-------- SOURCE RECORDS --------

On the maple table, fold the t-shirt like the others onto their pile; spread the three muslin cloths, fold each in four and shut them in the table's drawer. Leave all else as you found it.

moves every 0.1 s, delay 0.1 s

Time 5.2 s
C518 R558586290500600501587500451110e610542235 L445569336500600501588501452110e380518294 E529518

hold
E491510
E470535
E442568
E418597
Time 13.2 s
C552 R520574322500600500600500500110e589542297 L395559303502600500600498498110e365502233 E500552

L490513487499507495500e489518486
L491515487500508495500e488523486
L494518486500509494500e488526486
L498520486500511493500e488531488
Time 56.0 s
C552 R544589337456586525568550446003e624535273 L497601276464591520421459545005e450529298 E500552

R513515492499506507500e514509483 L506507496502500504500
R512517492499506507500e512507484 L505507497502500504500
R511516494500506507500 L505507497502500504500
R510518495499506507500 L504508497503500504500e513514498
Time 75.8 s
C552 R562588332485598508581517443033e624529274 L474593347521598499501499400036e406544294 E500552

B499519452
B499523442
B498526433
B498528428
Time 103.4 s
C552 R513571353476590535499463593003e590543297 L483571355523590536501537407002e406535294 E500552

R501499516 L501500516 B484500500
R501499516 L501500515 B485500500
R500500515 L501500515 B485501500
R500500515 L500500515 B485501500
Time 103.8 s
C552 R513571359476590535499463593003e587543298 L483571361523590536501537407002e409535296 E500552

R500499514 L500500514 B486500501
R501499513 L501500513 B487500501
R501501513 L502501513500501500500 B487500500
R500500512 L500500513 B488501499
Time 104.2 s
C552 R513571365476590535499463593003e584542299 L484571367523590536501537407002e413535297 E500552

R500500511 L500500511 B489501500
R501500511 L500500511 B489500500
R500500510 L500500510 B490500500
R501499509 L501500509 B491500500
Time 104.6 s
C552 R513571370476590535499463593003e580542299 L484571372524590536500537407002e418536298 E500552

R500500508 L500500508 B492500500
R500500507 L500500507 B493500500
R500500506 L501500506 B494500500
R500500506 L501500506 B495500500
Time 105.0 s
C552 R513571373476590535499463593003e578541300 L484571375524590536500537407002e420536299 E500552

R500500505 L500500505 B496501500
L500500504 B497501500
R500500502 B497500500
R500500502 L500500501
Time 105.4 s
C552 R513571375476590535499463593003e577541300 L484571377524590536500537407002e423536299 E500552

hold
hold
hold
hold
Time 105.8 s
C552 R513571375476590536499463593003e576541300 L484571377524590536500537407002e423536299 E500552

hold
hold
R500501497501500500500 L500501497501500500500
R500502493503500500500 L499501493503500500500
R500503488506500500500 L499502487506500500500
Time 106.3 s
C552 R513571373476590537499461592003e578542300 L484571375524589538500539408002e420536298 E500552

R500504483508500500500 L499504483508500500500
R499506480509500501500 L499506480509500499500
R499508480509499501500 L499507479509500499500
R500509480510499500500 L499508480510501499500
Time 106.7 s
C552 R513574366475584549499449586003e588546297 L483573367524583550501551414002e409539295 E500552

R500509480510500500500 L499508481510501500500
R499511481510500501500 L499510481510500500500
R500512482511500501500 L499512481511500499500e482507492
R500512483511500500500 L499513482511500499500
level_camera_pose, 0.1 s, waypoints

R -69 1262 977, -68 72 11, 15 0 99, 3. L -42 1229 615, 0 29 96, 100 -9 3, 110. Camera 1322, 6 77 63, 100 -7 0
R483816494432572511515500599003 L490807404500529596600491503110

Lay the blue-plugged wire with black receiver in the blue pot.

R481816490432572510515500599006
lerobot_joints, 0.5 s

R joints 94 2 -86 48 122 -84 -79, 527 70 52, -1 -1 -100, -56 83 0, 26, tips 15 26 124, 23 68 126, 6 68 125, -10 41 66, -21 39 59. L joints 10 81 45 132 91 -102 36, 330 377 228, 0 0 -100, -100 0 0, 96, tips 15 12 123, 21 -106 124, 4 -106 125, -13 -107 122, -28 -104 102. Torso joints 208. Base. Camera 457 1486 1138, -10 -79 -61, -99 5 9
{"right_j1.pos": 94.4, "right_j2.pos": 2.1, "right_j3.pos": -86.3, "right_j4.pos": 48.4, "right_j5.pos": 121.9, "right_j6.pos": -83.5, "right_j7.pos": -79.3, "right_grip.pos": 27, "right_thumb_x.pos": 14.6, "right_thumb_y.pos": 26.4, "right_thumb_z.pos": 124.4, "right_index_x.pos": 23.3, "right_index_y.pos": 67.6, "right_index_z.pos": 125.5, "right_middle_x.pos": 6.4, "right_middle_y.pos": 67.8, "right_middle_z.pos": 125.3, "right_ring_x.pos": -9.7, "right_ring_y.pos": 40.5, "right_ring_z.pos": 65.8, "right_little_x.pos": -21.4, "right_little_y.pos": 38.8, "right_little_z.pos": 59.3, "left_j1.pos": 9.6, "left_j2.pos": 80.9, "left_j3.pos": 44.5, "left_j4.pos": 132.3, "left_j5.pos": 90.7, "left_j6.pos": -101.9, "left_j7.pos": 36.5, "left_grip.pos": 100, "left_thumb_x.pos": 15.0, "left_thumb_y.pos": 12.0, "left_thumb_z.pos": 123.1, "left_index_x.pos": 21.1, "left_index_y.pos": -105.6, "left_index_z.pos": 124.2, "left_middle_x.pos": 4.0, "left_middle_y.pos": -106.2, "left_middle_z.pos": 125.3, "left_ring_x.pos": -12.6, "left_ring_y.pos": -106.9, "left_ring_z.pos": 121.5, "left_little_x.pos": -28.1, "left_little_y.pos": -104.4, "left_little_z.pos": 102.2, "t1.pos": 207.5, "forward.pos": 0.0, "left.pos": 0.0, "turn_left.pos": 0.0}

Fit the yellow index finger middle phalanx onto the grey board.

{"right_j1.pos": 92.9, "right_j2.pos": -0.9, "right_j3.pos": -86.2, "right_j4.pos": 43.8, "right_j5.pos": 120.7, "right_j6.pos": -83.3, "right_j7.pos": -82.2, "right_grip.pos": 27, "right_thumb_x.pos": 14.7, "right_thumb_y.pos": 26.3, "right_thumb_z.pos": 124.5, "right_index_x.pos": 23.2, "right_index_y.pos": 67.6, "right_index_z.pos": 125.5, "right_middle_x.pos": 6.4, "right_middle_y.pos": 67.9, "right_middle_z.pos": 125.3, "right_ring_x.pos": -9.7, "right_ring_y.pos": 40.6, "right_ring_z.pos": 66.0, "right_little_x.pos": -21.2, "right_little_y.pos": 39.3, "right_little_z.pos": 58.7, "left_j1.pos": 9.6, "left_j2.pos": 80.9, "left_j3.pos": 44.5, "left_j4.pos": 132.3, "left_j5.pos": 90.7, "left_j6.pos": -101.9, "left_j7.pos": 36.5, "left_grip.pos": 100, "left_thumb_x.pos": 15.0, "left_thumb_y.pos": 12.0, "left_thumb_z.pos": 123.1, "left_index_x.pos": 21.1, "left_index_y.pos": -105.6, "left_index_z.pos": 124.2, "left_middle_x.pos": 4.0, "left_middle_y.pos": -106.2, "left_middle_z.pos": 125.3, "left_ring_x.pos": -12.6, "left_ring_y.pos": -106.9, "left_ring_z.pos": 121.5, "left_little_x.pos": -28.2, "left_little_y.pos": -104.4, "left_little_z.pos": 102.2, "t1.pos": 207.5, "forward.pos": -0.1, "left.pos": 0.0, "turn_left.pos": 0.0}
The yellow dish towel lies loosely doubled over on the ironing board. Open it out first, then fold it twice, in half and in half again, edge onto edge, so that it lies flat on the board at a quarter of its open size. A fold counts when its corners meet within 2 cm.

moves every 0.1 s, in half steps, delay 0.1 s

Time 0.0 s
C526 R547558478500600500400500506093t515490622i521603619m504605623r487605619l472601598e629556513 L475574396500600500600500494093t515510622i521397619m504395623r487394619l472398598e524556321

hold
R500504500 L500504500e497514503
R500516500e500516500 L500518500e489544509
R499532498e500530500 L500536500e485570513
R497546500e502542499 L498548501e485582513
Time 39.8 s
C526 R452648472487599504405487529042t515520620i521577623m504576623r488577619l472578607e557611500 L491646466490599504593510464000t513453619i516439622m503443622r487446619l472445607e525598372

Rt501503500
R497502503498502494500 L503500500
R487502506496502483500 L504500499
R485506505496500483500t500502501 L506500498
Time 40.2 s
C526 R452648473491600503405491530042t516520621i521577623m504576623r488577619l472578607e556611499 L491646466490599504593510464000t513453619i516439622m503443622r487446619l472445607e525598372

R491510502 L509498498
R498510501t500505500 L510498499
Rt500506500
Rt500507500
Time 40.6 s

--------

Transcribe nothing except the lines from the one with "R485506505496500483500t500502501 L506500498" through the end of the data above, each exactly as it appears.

R485506505496500483500t500502501 L506500498
Time 40.2 s
C526 R452648473491600503405491530042t516520621i521577623m504576623r488577619l472578607e556611499 L491646466490599504593510464000t513453619i516439622m503443622r487446619l472445607e525598372

R491510502 L509498498
R498510501t500505500 L510498499
Rt500506500
Rt500507500
Time 40.6 s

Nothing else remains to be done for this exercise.